—Et jamais un être ne revient, jamais... On garde les moules des statues, les empreintes qui refont toujours des objets pareils; mais mon corps, mon visage, mes pensées, mes désirs ne reparaîtront jamais. Et pourtant il naîtra des millions, des milliards d’êtres qui auront dans quelques centimètres carrés un nez, des yeux, un front, des joues et une bouche comme moi, et aussi une âme comme moi, sans que jamais je revienne, moi, sans que jamais même quelque chose de moi reconnaissable reparaisse dans ces créatures innombrables et différentes, indéfiniment différentes bien que pareilles à peu près.

A quoi se rattacher? Vers qui jeter des cris de détresse? A quoi pouvons-nous croire?

Toutes les religions sont stupides, avec leur morale puérile et leurs promesses égoïstes, monstrueusement bêtes.

La mort seule est certaine.

Il s’arrêta, prit Duroy par les deux extrémités du col de son pardessus, et, d’une voix lente:

—Pensez à tout cela, jeune homme, pensez-y pendant des jours, des mois et des années, et vous verrez l’existence d’une autre façon. Essayez donc de vous dégager de tout ce qui vous enferme, faites cet effort surhumain de sortir vivant de votre corps, de vos intérêts, de vos pensées et de l’humanité tout entière, pour regarder ailleurs, et vous comprendrez combien ont peu d’importance les querelles des romantiques et des naturalistes, et la discussion du budget.

Il se remit à marcher d’un pas plus rapide.

—Mais aussi vous sentirez l’effroyable détresse des désespérés.

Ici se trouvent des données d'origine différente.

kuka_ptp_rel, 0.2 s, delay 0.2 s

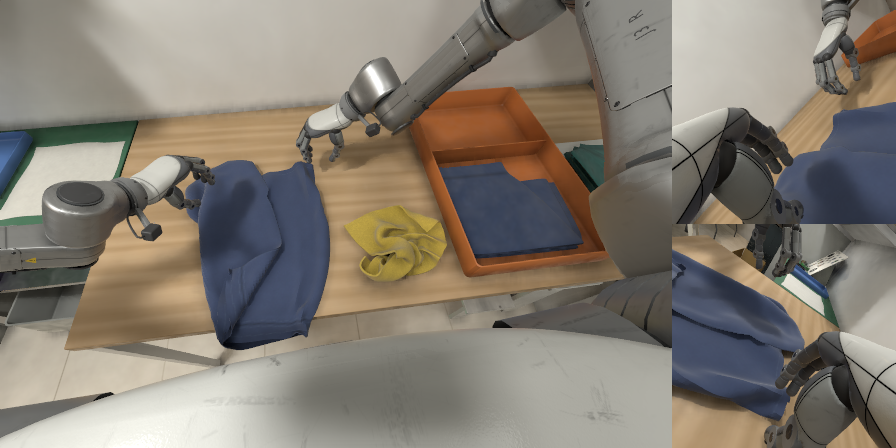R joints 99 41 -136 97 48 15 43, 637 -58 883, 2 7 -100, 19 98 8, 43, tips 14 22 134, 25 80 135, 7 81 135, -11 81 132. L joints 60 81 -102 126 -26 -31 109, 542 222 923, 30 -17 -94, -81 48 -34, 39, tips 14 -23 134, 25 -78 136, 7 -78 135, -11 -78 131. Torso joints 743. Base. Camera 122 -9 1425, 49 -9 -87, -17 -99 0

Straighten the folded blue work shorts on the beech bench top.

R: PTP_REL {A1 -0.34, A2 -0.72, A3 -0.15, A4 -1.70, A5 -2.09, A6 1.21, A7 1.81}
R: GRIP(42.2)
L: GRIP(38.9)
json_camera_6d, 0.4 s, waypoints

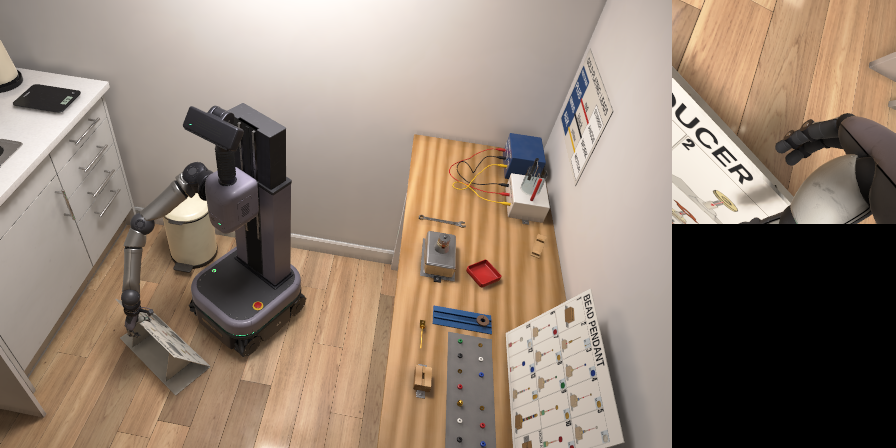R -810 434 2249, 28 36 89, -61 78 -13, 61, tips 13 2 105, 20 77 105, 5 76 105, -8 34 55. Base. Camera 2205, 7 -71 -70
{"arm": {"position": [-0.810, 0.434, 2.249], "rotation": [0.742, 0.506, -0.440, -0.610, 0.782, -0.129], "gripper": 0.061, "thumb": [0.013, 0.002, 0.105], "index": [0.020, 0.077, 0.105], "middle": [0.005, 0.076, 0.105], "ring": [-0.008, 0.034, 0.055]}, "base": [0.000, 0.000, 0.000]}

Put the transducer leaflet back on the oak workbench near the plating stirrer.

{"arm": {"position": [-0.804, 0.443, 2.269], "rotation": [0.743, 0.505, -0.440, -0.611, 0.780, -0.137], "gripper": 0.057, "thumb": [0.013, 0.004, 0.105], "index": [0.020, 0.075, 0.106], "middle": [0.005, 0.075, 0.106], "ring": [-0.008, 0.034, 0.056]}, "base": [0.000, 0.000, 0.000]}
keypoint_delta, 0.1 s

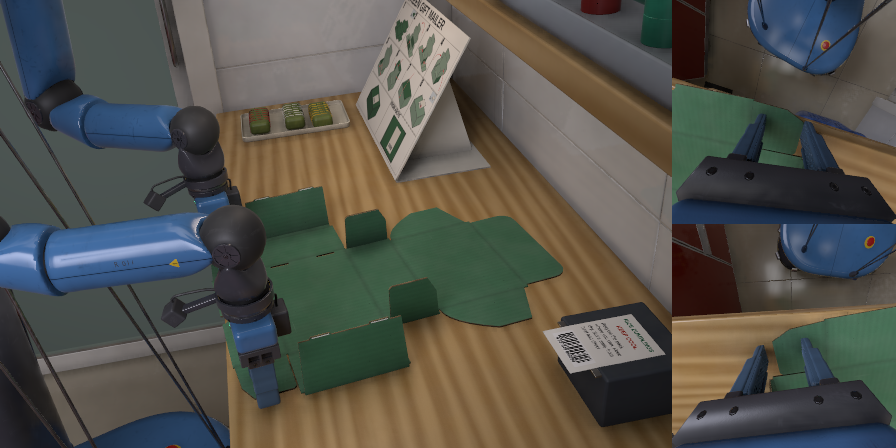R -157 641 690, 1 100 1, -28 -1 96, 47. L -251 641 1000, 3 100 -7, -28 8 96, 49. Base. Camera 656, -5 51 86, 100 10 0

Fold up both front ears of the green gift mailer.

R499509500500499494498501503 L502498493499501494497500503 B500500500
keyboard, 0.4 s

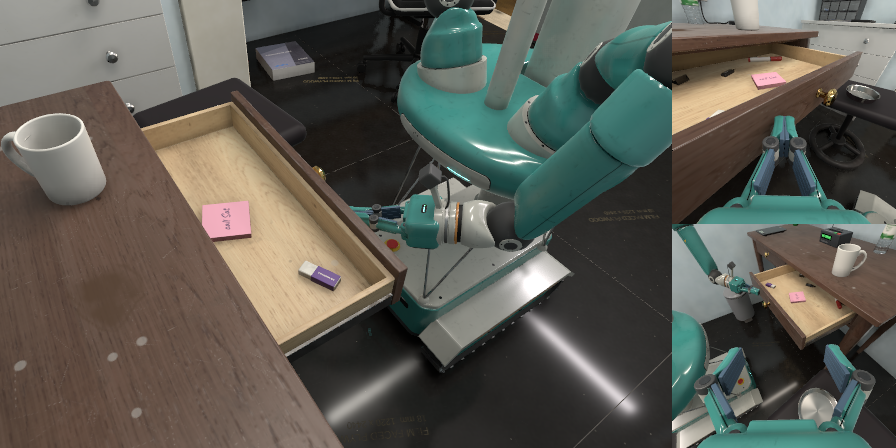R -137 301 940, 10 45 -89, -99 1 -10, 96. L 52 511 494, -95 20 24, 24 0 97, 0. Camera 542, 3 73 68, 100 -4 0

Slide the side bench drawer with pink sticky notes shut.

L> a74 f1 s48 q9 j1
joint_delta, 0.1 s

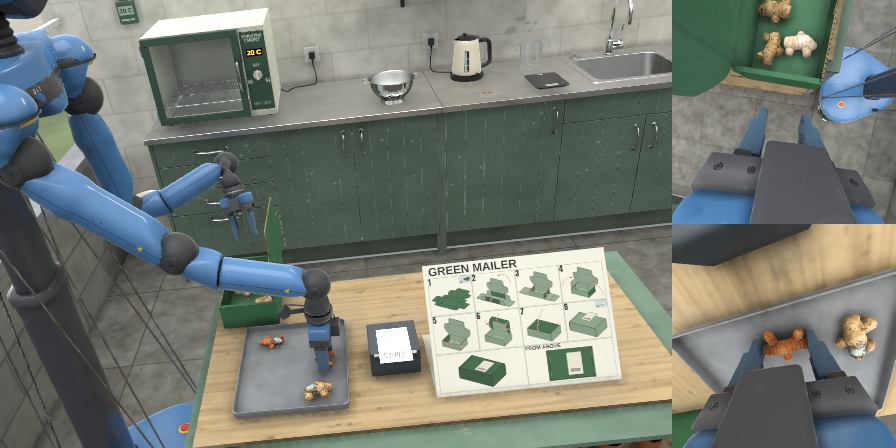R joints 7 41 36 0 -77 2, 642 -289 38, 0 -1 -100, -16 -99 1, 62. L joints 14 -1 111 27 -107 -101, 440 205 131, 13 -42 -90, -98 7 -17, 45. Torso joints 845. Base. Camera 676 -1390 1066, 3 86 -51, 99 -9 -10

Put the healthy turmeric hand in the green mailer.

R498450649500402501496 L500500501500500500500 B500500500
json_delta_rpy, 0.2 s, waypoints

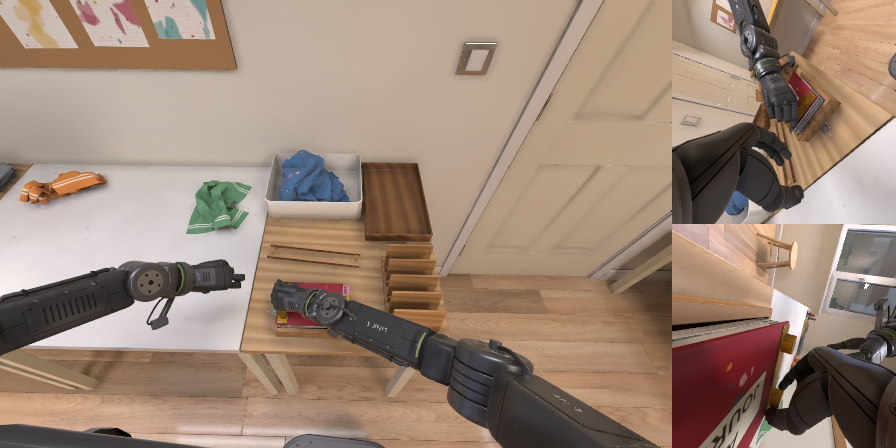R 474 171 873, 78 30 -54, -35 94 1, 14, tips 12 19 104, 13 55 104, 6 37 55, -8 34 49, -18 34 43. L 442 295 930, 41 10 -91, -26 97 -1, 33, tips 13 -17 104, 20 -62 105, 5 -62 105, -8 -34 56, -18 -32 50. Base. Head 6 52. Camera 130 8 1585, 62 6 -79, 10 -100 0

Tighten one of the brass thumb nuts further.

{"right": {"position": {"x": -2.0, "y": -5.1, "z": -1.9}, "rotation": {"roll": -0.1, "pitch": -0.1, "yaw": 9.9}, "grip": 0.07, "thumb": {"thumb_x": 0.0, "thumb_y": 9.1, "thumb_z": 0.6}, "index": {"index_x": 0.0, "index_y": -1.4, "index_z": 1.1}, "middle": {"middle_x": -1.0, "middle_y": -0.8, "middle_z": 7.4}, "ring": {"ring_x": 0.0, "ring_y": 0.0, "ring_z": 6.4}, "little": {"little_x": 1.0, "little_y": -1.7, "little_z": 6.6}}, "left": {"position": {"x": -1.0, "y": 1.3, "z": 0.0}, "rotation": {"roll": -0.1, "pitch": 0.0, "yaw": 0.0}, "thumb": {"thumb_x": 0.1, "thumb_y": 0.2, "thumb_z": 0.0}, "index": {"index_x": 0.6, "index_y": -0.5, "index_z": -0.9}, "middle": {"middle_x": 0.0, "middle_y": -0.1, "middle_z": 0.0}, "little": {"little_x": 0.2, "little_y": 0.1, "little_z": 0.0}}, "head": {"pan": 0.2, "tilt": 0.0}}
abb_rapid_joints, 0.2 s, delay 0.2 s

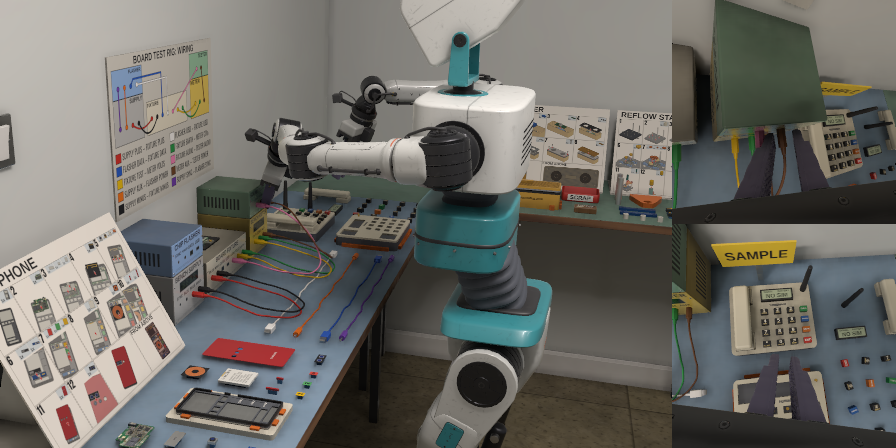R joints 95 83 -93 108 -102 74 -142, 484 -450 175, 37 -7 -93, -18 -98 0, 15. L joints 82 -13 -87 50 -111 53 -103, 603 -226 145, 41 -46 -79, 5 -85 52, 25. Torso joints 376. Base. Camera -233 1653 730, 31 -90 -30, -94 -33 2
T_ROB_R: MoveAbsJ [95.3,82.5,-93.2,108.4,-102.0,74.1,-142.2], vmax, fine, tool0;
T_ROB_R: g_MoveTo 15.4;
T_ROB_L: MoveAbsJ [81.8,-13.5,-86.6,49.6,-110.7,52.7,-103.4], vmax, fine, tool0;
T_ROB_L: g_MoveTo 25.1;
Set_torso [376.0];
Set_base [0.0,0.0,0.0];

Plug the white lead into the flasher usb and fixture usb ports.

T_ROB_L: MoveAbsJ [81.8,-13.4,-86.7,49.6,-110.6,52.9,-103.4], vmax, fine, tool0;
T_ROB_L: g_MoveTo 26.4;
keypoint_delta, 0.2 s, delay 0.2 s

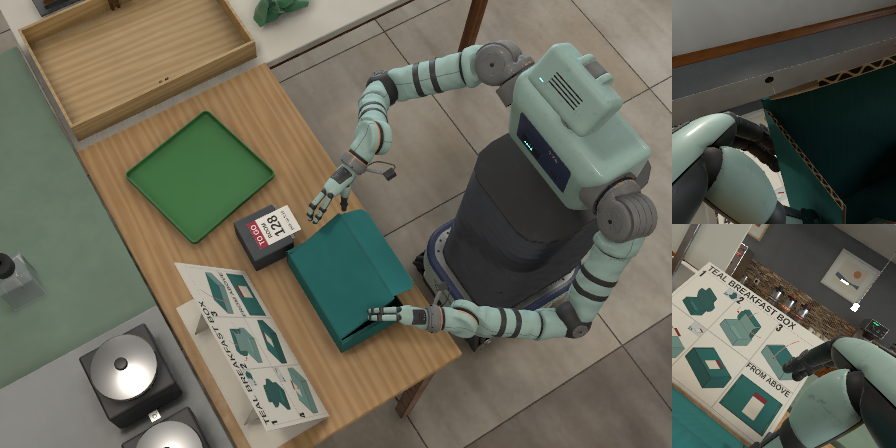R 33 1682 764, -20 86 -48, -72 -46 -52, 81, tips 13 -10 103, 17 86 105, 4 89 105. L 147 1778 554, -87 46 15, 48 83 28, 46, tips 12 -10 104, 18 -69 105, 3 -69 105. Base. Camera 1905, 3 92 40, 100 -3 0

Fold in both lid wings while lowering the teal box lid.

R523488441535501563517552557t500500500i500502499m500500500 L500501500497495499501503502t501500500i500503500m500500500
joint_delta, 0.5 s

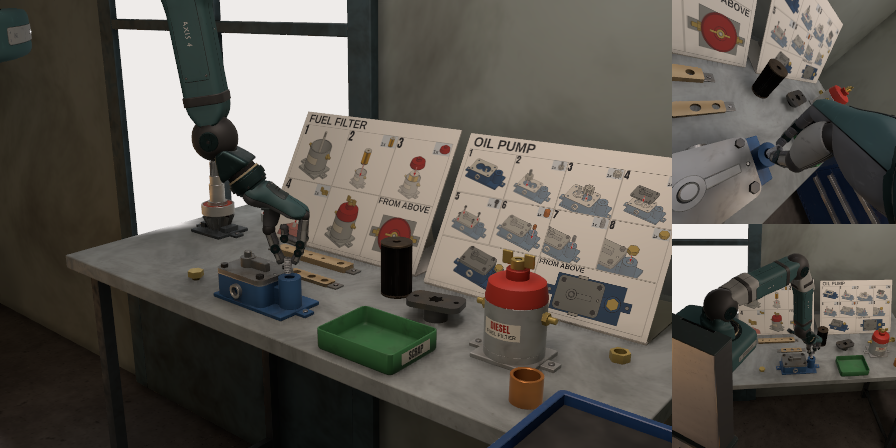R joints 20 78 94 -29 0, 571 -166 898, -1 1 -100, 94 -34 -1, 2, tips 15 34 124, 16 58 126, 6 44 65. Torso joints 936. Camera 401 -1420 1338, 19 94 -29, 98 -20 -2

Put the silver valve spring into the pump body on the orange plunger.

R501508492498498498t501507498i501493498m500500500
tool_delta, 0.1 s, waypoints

Vous vous débattrez, éperdu, noyé, dans les incertitudes. Vous crierez «à l’aide» de tous les côtés, et personne ne vous répondra. Vous tendrez les bras, vous appellerez pour être secouru, aimé, consolé, sauvé! et personne ne viendra.

Pourquoi souffrons-nous ainsi? C’est que nous étions nés sans doute pour vivre davantage selon la matière et moins selon l’esprit; mais, à force de penser, une disproportion s’est faite entre l’état de notre intelligence agrandie et les conditions immuables de notre vie.

Regardez les gens médiocres; à moins de grands désastres tombant sur eux ils se trouvent satisfaits, sans souffrir du malheur commun. Les bêtes non plus ne le sentent pas.